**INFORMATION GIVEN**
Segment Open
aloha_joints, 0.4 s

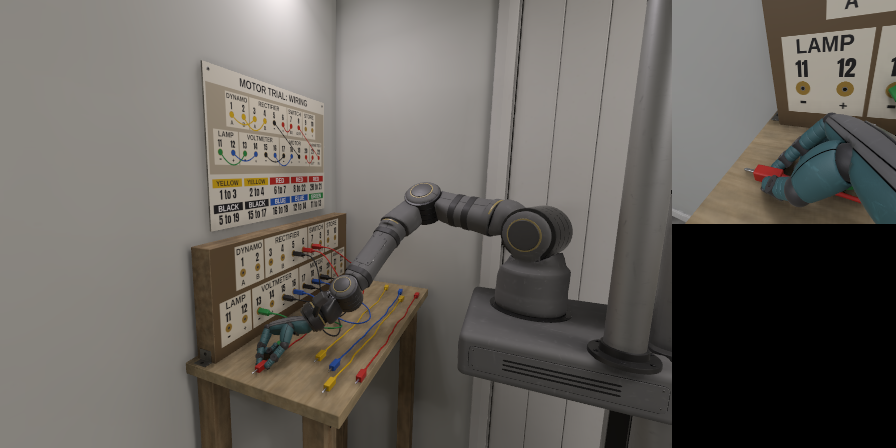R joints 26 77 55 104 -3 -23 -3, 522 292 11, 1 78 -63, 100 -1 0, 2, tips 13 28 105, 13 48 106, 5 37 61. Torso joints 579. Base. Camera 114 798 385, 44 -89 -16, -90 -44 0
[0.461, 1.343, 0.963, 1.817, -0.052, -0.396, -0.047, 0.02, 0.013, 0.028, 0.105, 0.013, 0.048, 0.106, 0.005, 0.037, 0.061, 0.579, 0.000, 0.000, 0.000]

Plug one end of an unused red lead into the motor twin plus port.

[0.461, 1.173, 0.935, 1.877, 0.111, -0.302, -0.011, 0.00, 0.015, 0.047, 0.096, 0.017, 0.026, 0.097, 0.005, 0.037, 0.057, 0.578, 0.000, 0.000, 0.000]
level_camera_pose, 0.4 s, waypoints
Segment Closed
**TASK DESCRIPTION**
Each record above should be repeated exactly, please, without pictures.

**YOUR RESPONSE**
aloha_joints, 0.4 s

R joints 26 77 55 104 -3 -23 -3, 522 292 11, 1 78 -63, 100 -1 0, 2, tips 13 28 105, 13 48 106, 5 37 61. Torso joints 579. Base. Camera 114 798 385, 44 -89 -16, -90 -44 0
[0.461, 1.343, 0.963, 1.817, -0.052, -0.396, -0.047, 0.02, 0.013, 0.028, 0.105, 0.013, 0.048, 0.106, 0.005, 0.037, 0.061, 0.579, 0.000, 0.000, 0.000]

Plug one end of an unused red lead into the motor twin plus port.

[0.461, 1.173, 0.935, 1.877, 0.111, -0.302, -0.011, 0.00, 0.015, 0.047, 0.096, 0.017, 0.026, 0.097, 0.005, 0.037, 0.057, 0.578, 0.000, 0.000, 0.000]
level_camera_pose, 0.4 s, waypoints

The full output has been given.